Sumaiya Siddiqi

Personal information
- Full name: Sumaiya Siddiqi
- Born: 30 November 1988 (age 37) Karachi, Pakistan
- Batting: Right-handed
- Bowling: Right-arm medium
- Role: Bowler

International information
- National side: Pakistan (2007–2015);
- ODI debut (cap 47): 26 January 2007 v South Africa
- Last ODI: 24 October 2015 v West Indies
- T20I debut (cap 26): 27 September 2012 v England
- Last T20I: 1 October 2015 v Bangladesh

Domestic team information
- 2004/05–2010/11: Hyderabad
- 2011/12–2012/13: Sindh
- 2011/12–2012/13: Higher Education Commission
- 2014: Hyderabad
- 2014: Saif Sports Saga
- 2015–2015/16: Omar Associates
- 2016/17: State Bank of Pakistan

Career statistics
| Competition | WODI | WT20I | WLA | WT20 |
| Matches | 19 | 15 | 66 | 48 |
| Runs scored | 49 | 16 | 39 | 184 |
| Batting average | 5.44 | 8.00 | 10.44 | 12.26 |
| 100s/50s | 0/0 | 0/0 | 0/0 | 0/0 |
| Top score | 24* | 9 | 38 | 31* |
| Balls bowled | 770 | 270 | 2,934 | 902 |
| Wickets | 14 | 9 | 90 | 37 |
| Bowling average | 31.92 | 25.22 | 17.76 | 17.94 |
| 5 wickets in innings | 0 | 0 | 4 | 0 |
| 10 wickets in match | 0 | 0 | 0 | 0 |
| Best bowling | 2/14 | 2/9 | 7/21 | 3/5 |
| Catches/stumpings | 1/– | 0/– | 14/– | 2/– |

Medal record
Representing Pakistan
Women's Cricket
Asian Games
| Gold medal – first place | 2014 Incheon | Team |
- Source: CricketArchive, 3 January 2022

= Sumaiya Siddiqi =

Pakistani cricketer (born 1988)

Sumaiya Siddiqi (born 30 November 1988) is a Pakistani former cricketer who played as a right-arm medium bowler.

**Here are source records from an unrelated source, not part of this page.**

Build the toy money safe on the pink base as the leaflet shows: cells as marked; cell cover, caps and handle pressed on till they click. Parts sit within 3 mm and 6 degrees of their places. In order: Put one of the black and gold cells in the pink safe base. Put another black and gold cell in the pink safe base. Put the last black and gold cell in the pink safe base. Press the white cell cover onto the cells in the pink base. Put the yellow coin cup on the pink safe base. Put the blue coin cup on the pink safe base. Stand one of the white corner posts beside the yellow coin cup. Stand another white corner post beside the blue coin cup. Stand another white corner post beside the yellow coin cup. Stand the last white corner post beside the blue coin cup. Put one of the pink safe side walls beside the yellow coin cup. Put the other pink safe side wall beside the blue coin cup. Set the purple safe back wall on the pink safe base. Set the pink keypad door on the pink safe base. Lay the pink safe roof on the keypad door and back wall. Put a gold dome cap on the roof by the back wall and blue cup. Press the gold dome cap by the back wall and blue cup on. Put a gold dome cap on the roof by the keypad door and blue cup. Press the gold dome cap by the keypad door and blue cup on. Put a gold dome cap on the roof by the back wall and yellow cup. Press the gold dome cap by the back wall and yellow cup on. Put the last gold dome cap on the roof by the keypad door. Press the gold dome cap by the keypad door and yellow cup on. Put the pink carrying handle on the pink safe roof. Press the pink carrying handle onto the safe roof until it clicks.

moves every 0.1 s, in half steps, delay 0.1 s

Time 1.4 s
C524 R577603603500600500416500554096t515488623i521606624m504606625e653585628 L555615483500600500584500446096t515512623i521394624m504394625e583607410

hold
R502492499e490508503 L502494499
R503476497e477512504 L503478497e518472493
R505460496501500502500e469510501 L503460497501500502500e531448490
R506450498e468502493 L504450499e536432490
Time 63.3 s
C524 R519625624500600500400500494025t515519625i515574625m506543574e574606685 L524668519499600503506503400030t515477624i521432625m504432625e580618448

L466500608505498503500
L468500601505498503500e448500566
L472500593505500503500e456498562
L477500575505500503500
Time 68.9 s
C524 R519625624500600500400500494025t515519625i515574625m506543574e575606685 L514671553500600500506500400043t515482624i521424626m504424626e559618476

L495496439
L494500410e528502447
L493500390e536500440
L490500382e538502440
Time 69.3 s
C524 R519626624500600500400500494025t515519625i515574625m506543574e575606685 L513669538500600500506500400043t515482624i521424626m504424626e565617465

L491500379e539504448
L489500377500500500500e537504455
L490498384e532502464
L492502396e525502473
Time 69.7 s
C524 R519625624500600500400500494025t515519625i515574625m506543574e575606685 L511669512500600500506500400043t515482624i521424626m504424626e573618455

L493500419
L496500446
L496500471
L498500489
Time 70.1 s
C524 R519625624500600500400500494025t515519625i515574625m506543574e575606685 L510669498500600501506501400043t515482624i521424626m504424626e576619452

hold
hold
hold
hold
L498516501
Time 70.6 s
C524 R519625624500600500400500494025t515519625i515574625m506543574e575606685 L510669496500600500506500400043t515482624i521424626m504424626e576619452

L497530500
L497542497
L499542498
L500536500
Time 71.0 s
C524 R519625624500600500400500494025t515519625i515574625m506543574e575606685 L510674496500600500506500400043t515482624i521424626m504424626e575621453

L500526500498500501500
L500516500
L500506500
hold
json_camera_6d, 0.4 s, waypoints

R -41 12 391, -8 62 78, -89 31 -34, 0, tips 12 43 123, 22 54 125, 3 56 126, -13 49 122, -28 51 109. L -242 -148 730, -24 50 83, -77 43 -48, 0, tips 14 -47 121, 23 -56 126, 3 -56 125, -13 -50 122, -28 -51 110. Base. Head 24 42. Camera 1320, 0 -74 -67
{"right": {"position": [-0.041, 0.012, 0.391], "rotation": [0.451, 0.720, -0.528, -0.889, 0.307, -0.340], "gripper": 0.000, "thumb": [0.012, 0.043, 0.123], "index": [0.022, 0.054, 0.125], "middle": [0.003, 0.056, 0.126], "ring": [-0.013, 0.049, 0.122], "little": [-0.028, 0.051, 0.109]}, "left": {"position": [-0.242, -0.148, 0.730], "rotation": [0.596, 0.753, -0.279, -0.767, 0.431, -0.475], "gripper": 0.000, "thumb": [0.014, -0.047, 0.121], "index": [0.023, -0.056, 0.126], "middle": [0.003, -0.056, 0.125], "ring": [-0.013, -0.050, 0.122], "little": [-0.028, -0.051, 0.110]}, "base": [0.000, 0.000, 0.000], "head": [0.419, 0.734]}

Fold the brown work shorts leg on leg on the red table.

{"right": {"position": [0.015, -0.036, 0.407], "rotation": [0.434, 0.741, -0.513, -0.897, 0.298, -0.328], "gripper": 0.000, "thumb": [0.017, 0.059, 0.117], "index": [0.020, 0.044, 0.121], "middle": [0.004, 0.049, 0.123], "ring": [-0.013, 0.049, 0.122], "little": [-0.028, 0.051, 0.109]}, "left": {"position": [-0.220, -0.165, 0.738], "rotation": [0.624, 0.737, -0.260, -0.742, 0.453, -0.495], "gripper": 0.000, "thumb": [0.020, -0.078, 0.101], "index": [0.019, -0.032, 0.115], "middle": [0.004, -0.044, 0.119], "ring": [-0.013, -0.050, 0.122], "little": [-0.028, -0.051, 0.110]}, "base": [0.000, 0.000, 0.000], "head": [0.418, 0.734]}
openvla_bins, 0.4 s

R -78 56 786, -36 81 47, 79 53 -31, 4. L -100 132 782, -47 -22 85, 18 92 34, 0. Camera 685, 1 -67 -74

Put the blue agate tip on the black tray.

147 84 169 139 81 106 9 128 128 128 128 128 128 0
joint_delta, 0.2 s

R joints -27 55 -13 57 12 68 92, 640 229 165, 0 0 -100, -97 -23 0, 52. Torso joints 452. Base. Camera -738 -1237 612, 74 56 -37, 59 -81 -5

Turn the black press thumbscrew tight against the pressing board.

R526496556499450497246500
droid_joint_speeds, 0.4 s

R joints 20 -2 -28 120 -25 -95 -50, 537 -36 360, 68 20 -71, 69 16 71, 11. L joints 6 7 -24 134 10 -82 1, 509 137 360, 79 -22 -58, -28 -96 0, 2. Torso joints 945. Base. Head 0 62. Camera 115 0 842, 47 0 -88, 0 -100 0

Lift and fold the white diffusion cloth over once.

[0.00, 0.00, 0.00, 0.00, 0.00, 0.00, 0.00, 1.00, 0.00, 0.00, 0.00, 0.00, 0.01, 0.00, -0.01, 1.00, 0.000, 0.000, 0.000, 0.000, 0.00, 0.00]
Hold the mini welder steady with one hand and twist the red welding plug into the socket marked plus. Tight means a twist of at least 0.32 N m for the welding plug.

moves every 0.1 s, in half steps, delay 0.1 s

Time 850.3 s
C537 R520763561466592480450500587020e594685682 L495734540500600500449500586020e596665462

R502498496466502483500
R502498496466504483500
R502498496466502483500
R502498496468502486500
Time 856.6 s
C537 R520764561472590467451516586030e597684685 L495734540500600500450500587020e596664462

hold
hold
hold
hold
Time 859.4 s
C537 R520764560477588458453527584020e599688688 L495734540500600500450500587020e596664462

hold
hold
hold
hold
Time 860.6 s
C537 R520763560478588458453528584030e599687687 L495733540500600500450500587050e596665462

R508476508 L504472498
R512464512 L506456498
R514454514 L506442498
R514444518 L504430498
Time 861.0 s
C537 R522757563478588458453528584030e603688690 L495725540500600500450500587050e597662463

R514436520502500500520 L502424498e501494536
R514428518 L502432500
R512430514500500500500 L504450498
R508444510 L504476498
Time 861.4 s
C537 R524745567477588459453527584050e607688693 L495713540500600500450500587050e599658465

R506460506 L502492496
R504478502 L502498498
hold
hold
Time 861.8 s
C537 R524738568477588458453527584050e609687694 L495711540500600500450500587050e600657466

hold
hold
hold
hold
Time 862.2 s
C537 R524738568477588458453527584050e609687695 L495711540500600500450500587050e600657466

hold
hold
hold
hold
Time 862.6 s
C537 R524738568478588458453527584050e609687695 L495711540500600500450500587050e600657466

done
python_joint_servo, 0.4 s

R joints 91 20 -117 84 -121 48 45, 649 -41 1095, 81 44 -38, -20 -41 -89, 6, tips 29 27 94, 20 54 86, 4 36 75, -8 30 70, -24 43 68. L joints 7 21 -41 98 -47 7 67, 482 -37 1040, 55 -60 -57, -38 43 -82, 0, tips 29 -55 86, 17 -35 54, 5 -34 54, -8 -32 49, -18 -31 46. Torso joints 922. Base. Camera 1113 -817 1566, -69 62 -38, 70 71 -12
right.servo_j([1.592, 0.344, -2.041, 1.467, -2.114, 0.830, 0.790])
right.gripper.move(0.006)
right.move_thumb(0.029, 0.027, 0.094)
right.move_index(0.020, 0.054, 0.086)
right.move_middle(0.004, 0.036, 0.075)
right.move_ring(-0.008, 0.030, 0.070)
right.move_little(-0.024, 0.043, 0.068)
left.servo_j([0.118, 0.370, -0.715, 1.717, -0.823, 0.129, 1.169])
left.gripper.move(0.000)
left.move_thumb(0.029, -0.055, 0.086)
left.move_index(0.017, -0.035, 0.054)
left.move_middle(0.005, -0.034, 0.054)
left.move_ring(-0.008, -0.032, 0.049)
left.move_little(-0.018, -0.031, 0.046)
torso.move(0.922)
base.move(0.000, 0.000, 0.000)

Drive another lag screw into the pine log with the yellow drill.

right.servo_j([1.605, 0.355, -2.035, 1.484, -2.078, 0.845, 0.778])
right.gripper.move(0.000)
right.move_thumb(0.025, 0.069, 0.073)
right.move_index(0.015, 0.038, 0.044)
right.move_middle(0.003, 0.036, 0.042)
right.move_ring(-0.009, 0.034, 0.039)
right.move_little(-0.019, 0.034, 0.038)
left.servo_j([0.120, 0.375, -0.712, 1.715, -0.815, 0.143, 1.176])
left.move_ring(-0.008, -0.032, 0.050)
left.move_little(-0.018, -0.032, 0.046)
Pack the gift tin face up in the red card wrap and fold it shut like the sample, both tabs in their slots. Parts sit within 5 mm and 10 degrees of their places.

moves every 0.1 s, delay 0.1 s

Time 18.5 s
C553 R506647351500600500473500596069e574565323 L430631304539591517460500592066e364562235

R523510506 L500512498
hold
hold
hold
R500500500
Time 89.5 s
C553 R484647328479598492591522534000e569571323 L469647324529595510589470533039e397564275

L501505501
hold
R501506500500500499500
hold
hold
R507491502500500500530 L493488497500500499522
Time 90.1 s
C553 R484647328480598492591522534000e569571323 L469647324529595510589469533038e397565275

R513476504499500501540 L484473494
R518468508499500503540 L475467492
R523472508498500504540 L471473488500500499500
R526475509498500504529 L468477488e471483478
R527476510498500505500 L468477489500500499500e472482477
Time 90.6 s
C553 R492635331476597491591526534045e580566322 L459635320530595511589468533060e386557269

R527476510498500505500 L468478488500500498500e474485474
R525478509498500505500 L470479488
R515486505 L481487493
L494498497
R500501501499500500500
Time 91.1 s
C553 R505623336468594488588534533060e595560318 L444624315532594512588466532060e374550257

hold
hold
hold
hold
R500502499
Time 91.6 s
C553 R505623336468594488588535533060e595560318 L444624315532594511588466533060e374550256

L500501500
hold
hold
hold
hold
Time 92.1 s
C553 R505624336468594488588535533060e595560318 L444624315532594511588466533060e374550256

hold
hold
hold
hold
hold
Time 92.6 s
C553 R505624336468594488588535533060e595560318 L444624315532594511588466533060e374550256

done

She appeared in 19 One Day Internationals and 15 Twenty20 Internationals for Pakistan between 2007 and 2015. She played domestic cricket for Hyderabad, Sindh, Higher Education Commission, Saif Sports Saga, Omar Associates and State Bank of Pakistan.

==Career==

===One Day International===
Sumaiya Siddiqi made her One Day International debut against South Africa on 26 January 2007.

===T20I===
Sumaiya Siddiqi made her Twenty20 International debut against England on 27 September 2012.

She was a member of the gold medal-winning Pakistan cricket team at the 2014 Asian Games.